Designing an Upgrade-friendly database schema

An interesting aside from my daily grind came up recently while designing a REST API: Designing the underlying database schema and defining how we would go about adding to or removing "default" data from it at a later point. This posed an intriguing problem: How do you do that without destroying custom data entered by the end user?

The technique that I decided on was a dual-table model. The schema was laid out like so (for the purpose of this post, I've removed irrelevant tables of course):

properties
   |
   +-- key (varchar)
   |
   +-- value (varchar)

properties_c
   |
   +-- key (varchar)
   |
   +-- value (varchar)

You can see that they are both essentially the same exact table, just with a different name. The reason for this is because I am going to be using both tables as a single "view" of sorts.

The "properties" table will be the "default" values. This is the table we will modify during upgrades. Its contents are essentially unimportant, and can be emptied, re-populated, or otherwise modified with no concern of obstructing valuable user-entered data. My database initialization script simply drops this table if it exists, and re-creates it during every upgrade with fresh, new data.

The properties_c table is where all of the custom data goes. It is empty by default.

I have multiple tables applying this concept, so I keep their naming consistent with the suffix "_c" for custom data tables.

This is simply the layout. Things got interesting while writing the SELECT statements. I think that the concept of selecting one table "over" another table could be applied for other purposes as well, so I will share what I came up with for queries.

Let's say that I have this example data:

properties

key                    value
--------------         ---------------------------
welcomemsg             Welcome to our website!
dateformat             mm dd, yyyy
enablelogin            false

properties_c

key                    value
--------------         ---------------------------
welcomemsg             Go Away
myproperty             test

I need to select all of this data, but always give priority to the "propertiesc" table.

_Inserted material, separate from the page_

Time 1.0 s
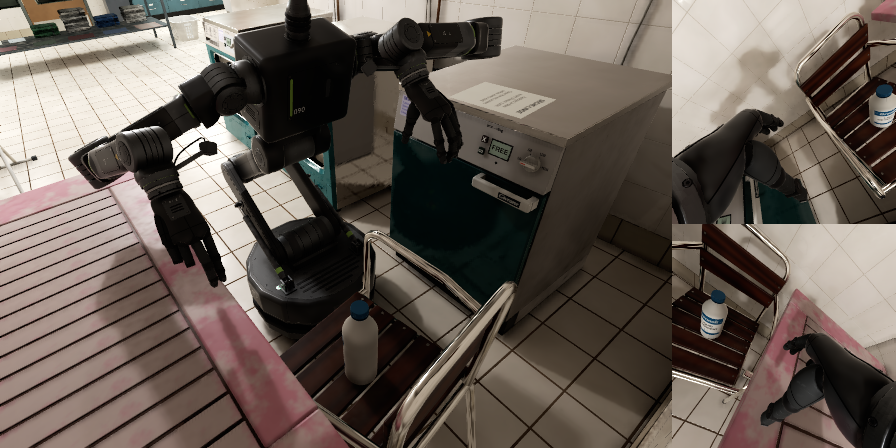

If a key exists in propertiesc, it should override the value set in "properties". It should not matter if the key is not present in both tables, we want to get all of the properties every time. The result I am looking to get from my select would be:

key                    value
--------------         ---------------------------
welcomemsg             Go Away
dateformat             mm dd, yyyy
enablelogin            false
myproperty             test

The following query will give me those exact results:

SELECT key, value FROM properties_c UNION SELECT key, value FROM properties p WHERE NOT EXISTS (SELECT * FROM properties_c WHERE key = p.key ) ORDER BY key;

There are some interesting things going on in this query.

The part that took me a while to figure out was how to compare the "key" column inside of the sub-query. You will notice that I am defining an alias for the "properties" table, even though it is the only table I am selecting from. I am doing this because the sub-query will have access to to the key column by its alias, allowing me to compare the values between the two tables. The bigger take-away from this lesson is that sub-queries can access parent data via aliases, provided you do not re-define the same alias inside of the sub-query.

The second thing that is noteworthy in this query is the use of the "NOT EXISTS" statement. I am using this to check if properties_c contains a row with a key of the same name as the properties table. If it does exist, the row from properties is ignored, otherwise, it is selected. This is my "default value" logic, and so far it seems to be working quite well.

The Caveat

One thing I can think of that might be undesirable in implementations other than the one I have would be deleting records. By deleting a record from properties_c, you aren't really deleting, you are "resetting to default" because the default value still exists in the "properties" table. The only way I can think of solving this would be by adding a third column to the "properties" table with a boolean value that would indicate whether or not the value should be displayed. A more hack-ish way, but also quicker, would be to define some constant that would indicate the value should not be selected from either table. The down side of doing that would be that you are now limiting the possible values the user can enter.

I'll be adding more to this post when the project is completed.